Liebe Leserinnen und Leser,

in dieser Woche widmen wir uns unter anderem noch einmal dem Thema „Therapieresistenz von Darmkrebs“. Schon in der vergangenen Woche hatten wir über neue Erkenntnisse zu den Gründen dieser Resistenz berichtet. Im Mittelpunkt einer aktuellen Untersuchung dazu hatten Lgr5-positive Stammzellen gestanden und die Erkenntnis, dass sich Darmkrebs aus ausgereiften Darmzellen entwickeln kann, die sich in Stammzellen zurückverwandeln. Diese verfügen dann offenbar über bessere Überlebensmechanismen.

Einem, wie die Autoren einer anderen neuen Studie glauben, wesentlichen Treiber der Resistenz gegen eine Chemotherapie mit 5-Fluorouracil bei Darmkrebs ist man nun ebenfalls auf der Spur. Forschende beobachteten im Labor bei vorliegender Therapieresistenz von Darmkrebszellen eine erhöhte Aktivität des Proteins EHMT2, das an der Regulierung der Genexpression durch epigenetische Mechanismen beteiligt ist. Wurde es gehemmt, waren die Zellen wieder für eine Behandlung mit 5-Fluorouracil anfällig. Die Forschenden sehen darin einen vielversprechenden Ansatz, um bestehende Therapien durch Überwindung der Resistenz wieder wirksamer zu machen.

Auch zur Stoffwechseldysfunktion-assoziierten steatotischen Lebererkrankung (MASLD) gibt es neue Erkenntnisse. Sie wird bisher vor allem mit dem Lebensstil im Erwachsenenalter in Verbindung gebracht, aber auch mit einer genetischen Veranlagung. Eine neue Längsschnittstudie aus Finnland scheint nun zu zeigen, dass die kardiometabolische Gesundheit der Mutter in der pränatalen Phase maßgeblich zur Entwicklung von MASLD bei den Nachkommen beitragen könnte. Die Ergebnisse der Studie betonen außerdem die Rolle, die Ernährungsfaktoren bei der Entstehung der MASLD spielen.

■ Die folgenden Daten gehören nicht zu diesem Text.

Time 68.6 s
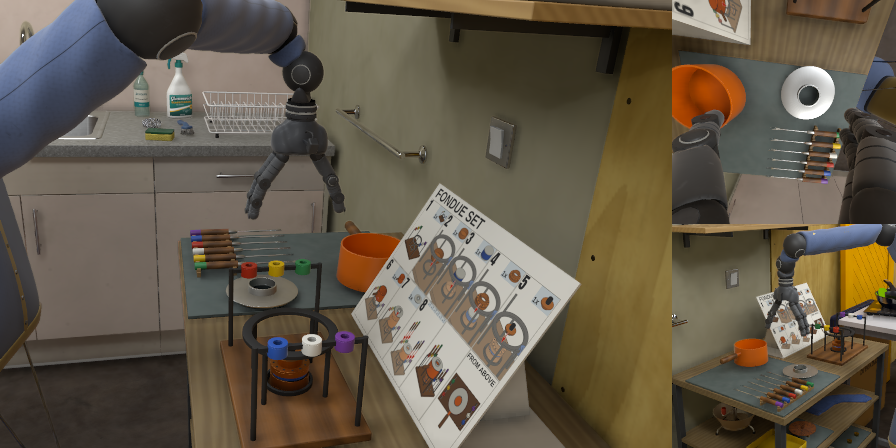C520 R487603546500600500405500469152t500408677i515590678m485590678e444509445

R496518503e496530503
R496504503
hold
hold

Mehr zu diesen und anderen Themen können Sie in unserem Newsletter und auf unserem Nachrichtenportal erfahren. Ich wünsche Ihnen eine gute Restwoche!




   Ihre
   Britta Achenbach

 

 
 
Darmkrebs: Schlüsselprotein für Chemotherapie-Resistenz identifiziert

Darmkrebs: Schlüsselprotein für Chemotherapie-Resistenz identifiziert

Forschende glauben, einen wesentlichen Treiber der Resistenz gegen eine Chemotherapie mit 5-Fluorouracil (5-FU) bei Darmkrebs entdeckt zu haben und schlagen auch gleich eine Strategie zur Wiederherstellung des Therapieansprechens vor.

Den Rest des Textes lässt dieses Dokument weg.